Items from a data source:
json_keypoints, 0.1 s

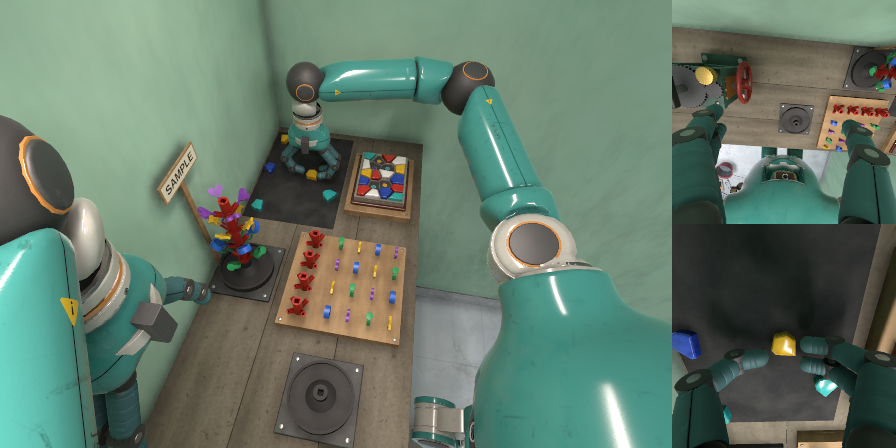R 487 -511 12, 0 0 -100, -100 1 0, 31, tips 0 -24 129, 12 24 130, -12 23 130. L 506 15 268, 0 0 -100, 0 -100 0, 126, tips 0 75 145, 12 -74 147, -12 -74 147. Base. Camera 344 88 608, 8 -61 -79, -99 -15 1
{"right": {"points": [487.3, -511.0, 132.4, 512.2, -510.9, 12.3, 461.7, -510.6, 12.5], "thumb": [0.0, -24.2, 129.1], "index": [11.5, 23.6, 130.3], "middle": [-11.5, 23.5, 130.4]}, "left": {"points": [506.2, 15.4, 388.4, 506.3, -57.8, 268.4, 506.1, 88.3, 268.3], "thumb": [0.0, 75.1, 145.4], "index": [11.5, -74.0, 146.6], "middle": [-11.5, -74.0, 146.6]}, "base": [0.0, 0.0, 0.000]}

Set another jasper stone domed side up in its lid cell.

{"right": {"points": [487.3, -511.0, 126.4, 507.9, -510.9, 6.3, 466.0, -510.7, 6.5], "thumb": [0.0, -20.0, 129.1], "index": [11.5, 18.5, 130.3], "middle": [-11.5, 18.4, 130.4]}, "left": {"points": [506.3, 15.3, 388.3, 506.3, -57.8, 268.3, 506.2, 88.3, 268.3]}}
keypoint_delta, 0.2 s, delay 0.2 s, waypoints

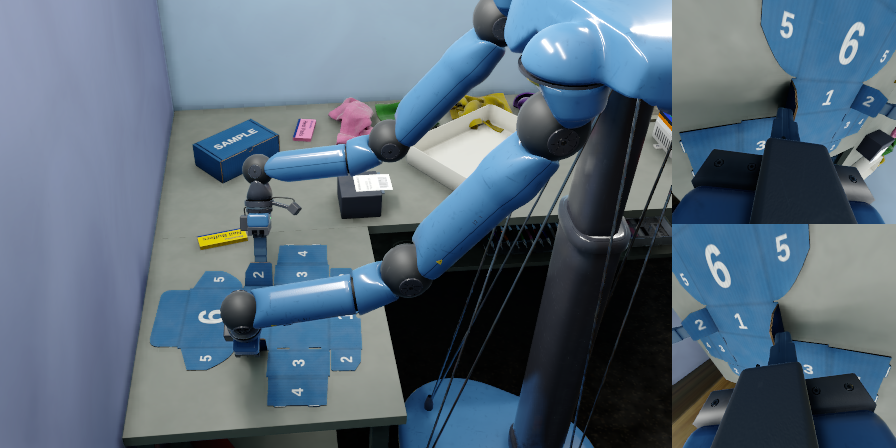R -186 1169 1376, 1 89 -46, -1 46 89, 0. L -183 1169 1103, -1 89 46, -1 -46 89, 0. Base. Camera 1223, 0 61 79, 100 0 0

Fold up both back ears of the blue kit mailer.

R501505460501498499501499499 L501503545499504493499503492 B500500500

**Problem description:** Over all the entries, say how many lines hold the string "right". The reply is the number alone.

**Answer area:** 2